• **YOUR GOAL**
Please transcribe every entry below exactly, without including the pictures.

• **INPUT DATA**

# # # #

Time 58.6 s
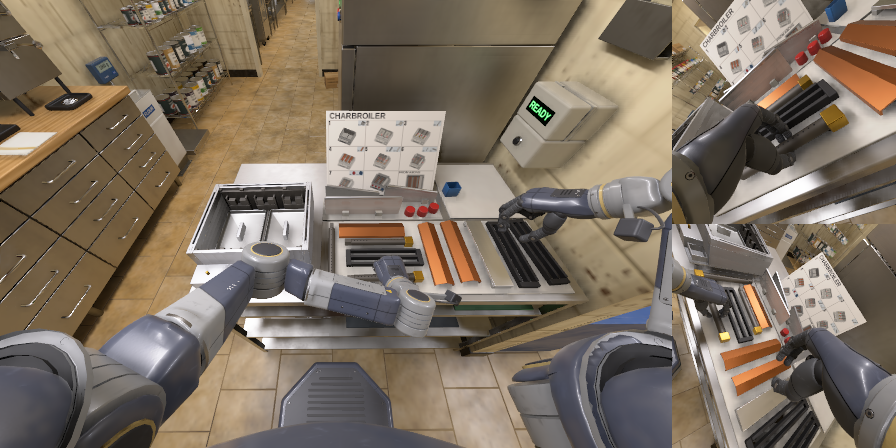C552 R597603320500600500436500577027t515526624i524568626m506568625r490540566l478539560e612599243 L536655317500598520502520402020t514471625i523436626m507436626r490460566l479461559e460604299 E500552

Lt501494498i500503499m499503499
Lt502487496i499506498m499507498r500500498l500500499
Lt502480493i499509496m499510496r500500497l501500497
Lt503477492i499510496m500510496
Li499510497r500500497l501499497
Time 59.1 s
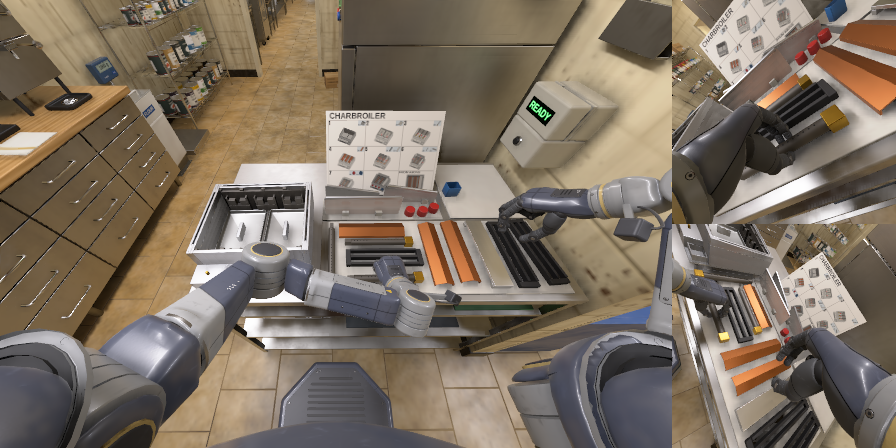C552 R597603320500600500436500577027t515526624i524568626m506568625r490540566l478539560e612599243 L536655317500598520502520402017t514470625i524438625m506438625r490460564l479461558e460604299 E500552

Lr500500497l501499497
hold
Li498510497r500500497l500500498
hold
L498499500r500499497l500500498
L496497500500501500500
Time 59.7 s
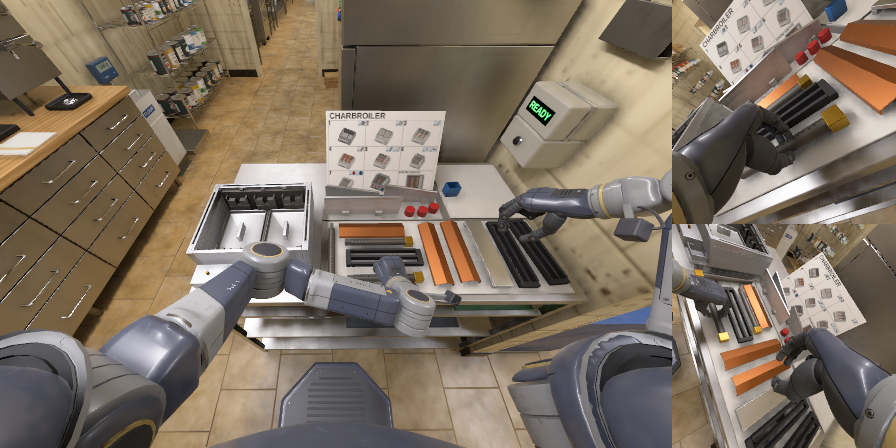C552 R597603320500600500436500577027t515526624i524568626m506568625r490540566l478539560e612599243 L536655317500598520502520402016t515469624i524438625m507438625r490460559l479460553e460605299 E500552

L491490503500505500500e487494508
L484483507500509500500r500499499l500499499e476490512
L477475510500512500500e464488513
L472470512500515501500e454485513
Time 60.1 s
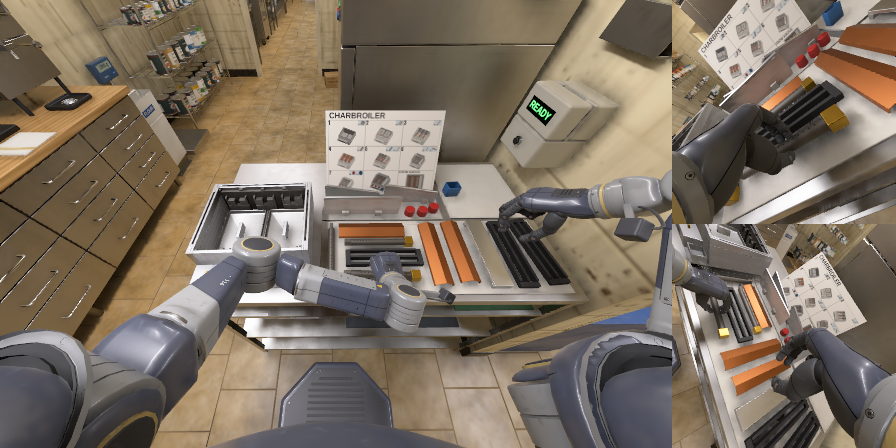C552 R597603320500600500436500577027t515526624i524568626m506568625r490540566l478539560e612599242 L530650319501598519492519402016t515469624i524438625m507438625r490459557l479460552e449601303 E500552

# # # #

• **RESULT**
Time 58.6 s
C552 R597603320500600500436500577027t515526624i524568626m506568625r490540566l478539560e612599243 L536655317500598520502520402020t514471625i523436626m507436626r490460566l479461559e460604299 E500552

Lt501494498i500503499m499503499
Lt502487496i499506498m499507498r500500498l500500499
Lt502480493i499509496m499510496r500500497l501500497
Lt503477492i499510496m500510496
Li499510497r500500497l501499497
Time 59.1 s
C552 R597603320500600500436500577027t515526624i524568626m506568625r490540566l478539560e612599243 L536655317500598520502520402017t514470625i524438625m506438625r490460564l479461558e460604299 E500552

Lr500500497l501499497
hold
Li498510497r500500497l500500498
hold
L498499500r500499497l500500498
L496497500500501500500
Time 59.7 s
C552 R597603320500600500436500577027t515526624i524568626m506568625r490540566l478539560e612599243 L536655317500598520502520402016t515469624i524438625m507438625r490460559l479460553e460605299 E500552

L491490503500505500500e487494508
L484483507500509500500r500499499l500499499e476490512
L477475510500512500500e464488513
L472470512500515501500e454485513
Time 60.1 s
C552 R597603320500600500436500577027t515526624i524568626m506568625r490540566l478539560e612599242 L530650319501598519492519402016t515469624i524438625m507438625r490459557l479460552e449601303 E500552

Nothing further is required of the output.